2 Life Insurers Meet Systemic Risk Criteria

October 13, 2011

Only two life insurers — MetLife Inc.. and Prudential Financial Inc. — meet the newly developed requirements to be considered “systemic” and regulated as such, KBW analysts said Wednesday.

The Financial Stability Oversight Council Tuesday proposed a three-stage test to figure out which nonbank financial firms should come in for tighter capital and liquidity regulation by the Federal Reserve.

The insurance industry has argued aggressively that no insurer should be designated a “strategically important financial institution,” or SIFI, in part on fears that any company so tagged would have difficultly competing with peers who are free to take more risk.

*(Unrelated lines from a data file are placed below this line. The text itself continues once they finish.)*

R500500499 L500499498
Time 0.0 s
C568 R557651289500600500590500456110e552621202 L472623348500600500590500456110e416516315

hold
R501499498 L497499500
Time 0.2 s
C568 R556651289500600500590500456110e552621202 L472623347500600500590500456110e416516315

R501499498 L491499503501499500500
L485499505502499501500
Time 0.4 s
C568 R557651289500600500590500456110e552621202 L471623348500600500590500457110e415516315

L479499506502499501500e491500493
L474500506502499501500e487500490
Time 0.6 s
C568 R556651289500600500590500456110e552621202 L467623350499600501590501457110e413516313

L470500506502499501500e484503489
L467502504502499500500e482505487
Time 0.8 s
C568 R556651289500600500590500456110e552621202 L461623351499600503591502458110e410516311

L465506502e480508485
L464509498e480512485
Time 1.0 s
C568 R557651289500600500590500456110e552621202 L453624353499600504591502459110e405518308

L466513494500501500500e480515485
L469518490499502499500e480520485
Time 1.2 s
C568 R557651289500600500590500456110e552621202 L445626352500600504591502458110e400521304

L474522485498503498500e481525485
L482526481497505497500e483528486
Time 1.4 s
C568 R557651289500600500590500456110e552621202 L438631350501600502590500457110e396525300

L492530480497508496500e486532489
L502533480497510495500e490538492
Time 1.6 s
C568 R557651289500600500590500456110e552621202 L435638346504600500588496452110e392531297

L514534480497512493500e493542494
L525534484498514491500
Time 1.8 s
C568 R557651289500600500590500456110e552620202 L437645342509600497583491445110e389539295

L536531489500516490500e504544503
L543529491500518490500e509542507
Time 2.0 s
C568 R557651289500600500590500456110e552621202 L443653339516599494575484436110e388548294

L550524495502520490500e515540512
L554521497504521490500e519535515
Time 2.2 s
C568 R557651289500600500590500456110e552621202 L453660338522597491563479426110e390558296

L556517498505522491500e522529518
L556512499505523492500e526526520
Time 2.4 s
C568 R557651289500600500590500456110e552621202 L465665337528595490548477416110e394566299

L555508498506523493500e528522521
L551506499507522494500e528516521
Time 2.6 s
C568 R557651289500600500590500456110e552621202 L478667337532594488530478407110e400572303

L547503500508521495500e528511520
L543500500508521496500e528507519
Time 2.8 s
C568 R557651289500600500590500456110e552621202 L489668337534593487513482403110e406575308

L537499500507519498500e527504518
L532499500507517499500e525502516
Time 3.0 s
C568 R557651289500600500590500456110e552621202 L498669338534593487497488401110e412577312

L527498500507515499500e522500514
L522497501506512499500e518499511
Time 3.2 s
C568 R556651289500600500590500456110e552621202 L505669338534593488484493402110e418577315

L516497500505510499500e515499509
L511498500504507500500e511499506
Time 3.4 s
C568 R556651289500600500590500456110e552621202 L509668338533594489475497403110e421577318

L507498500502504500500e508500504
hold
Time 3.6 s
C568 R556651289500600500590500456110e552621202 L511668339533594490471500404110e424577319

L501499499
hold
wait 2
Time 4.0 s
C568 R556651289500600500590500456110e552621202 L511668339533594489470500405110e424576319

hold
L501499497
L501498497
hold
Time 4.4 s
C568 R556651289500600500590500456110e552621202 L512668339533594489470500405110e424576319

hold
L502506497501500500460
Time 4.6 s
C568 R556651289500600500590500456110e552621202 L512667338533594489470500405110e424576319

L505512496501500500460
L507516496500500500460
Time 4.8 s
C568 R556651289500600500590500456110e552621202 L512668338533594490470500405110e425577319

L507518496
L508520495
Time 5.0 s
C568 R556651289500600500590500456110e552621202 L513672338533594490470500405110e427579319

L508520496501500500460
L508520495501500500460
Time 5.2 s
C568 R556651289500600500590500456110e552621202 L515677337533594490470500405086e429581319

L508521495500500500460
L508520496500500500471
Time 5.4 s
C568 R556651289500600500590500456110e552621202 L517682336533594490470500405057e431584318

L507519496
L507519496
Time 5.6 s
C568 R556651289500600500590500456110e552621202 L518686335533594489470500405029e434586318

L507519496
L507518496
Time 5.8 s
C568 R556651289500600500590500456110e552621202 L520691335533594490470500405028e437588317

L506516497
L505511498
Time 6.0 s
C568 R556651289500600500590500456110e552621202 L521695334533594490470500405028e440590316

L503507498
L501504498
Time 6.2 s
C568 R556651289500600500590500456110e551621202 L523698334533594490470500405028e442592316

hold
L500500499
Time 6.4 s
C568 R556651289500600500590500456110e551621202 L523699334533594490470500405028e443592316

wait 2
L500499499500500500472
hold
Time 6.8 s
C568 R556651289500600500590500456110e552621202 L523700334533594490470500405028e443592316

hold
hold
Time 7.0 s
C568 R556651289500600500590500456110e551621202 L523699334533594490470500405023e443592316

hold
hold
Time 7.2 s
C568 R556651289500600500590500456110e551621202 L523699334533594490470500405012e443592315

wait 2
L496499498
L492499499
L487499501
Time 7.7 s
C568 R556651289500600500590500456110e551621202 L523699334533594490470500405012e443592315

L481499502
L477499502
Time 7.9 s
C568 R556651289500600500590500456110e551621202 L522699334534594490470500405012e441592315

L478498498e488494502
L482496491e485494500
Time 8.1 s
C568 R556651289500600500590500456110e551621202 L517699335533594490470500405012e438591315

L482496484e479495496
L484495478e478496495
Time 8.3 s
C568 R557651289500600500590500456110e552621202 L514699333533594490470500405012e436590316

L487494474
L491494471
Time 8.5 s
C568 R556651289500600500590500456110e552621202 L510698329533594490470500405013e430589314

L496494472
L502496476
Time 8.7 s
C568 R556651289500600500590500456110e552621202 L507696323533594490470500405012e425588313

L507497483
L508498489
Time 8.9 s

KBW said only MetLife and Prudential crossed the council’s $50 billion asset threshold and also crossed at least one of the secondary hurdles as well. While that does not guarantee that they will be designated systemic, it does suggest they will at least get further scrutiny in the review process.

“Presumably, companies not tripping any thresholds are unlikely to be seriously considered for SIFI status (and) are likely out of the woods,” analyst Jeffrey Schuman said in a note to clients.

Schuman said that was good news for the other large life insurance companies, among them Aflac and Hartford Financial. He also said it was still “far from certain” that MetLife or Prudential would be tagged either.